Doing construction work like a gardener
I really had never planned to put a flagstone path to the back area of the garden, but it just seemed to make sense. I had the extra flagstone lying around from a previous job, and this year I decided to see if I could really clean up this area, including putting flagstones around the base of the tree, where the root sticks out. And I approached this construction job very differently than if I were doing it in an afternoon, for someone else. I'm doing it like a gardener, and it's a labor of love that's taking, like most of what I do in the garden, just about forever. I would like to have it finished before the weather turns really hot, but if I don't, there's always next season.
This kind of attitude really appeals to me. I do my best, but when things don't turn out the way they should in a season, you just fall back, regroup, and give it another shot next year. But this isn't the same as always saying "later", which means that you'll never do it, this is just the slow pace of a gardener.
Doing something like this means doing a bit of a jigsaw puzzle, with no real plan, and without having pieces that have been clearly designed to fit together. You just take your time, playing in the dirt and mud a bit, trying out different pieces of flagstone, until you have something that kinda fits together. And then you go back and replace pieces. And then the next day you ponder it, and the next day you move more pieces around. Then you test that the flagstone doesn't wobble when you walk on it, and you take some pieces out, and rearrange them. If someone were watching, it would drive them crazy, wondering what's taking so long. When you're doing it, it's soothing, like tending to a garden.

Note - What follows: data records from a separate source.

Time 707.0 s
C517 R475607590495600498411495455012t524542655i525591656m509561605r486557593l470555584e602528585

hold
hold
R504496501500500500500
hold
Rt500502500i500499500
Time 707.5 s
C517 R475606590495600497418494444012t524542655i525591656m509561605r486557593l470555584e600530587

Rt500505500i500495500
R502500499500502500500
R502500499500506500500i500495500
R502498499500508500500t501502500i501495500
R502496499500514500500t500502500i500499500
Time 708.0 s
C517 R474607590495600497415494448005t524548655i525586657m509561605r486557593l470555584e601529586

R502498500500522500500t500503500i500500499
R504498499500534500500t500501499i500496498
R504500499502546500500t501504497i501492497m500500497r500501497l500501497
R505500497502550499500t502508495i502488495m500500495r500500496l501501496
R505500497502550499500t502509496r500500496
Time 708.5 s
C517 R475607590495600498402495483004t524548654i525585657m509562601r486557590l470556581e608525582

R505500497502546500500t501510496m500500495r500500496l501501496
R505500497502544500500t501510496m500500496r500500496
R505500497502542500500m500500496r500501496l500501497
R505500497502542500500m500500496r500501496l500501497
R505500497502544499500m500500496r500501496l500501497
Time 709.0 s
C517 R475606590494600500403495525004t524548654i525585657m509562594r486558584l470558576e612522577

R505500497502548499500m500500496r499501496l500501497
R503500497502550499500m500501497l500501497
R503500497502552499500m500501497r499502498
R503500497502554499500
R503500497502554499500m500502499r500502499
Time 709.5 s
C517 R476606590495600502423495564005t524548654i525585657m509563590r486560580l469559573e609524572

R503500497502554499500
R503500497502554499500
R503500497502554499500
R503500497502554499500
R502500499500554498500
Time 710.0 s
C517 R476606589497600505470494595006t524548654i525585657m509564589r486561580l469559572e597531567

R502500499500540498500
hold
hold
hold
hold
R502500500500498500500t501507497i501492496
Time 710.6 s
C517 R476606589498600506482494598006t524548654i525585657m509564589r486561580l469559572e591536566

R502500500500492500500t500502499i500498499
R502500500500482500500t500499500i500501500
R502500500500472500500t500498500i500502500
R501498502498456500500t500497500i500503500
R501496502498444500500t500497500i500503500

As of today I've gotten as far as getting the flagstones where I want them, and putting in the grout for the first area, which I call the "apron". It's done with flexible adhesive, using a caulking gun, and then dirtied up with dry grout. Then I pour more dry grout around the edges to finish that area off. Then I go back and look at it, and do some more refining. Then I look at it later, and then the next day.
As you can tell, I'm in no hurry. And since this is going around the base of a tree, which continues to grow, that root there will start to push up some of the path, which I will need to redo in the future. But that's fine, I'll fix that when the time comes. Gardens change, and grow, and I'm fine with that.